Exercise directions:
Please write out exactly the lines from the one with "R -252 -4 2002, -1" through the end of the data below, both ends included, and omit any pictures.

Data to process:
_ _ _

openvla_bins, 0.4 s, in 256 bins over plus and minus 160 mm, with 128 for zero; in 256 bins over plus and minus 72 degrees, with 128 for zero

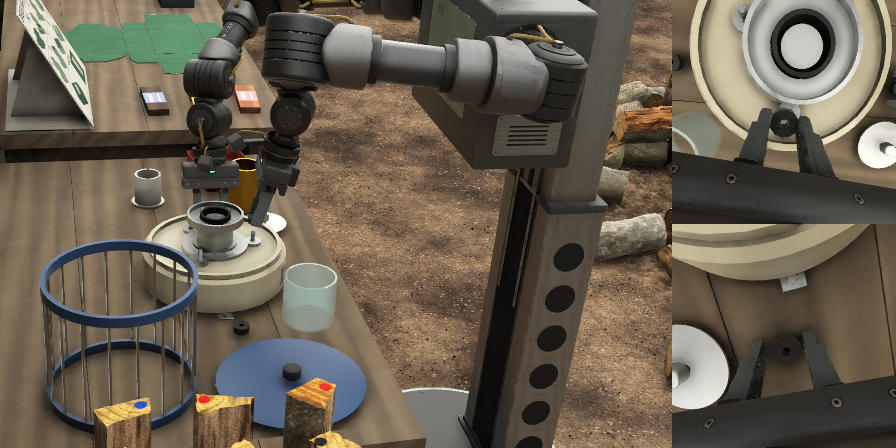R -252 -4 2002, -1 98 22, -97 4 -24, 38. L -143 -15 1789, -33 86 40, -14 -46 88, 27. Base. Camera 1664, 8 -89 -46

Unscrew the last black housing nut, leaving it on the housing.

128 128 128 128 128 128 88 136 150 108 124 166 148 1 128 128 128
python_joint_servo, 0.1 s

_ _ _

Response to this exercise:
R -252 -4 2002, -1 98 22, -97 4 -24, 38. L -143 -15 1789, -33 86 40, -14 -46 88, 27. Base. Camera 1664, 8 -89 -46

Unscrew the last black housing nut, leaving it on the housing.

128 128 128 128 128 128 88 136 150 108 124 166 148 1 128 128 128
python_joint_servo, 0.1 s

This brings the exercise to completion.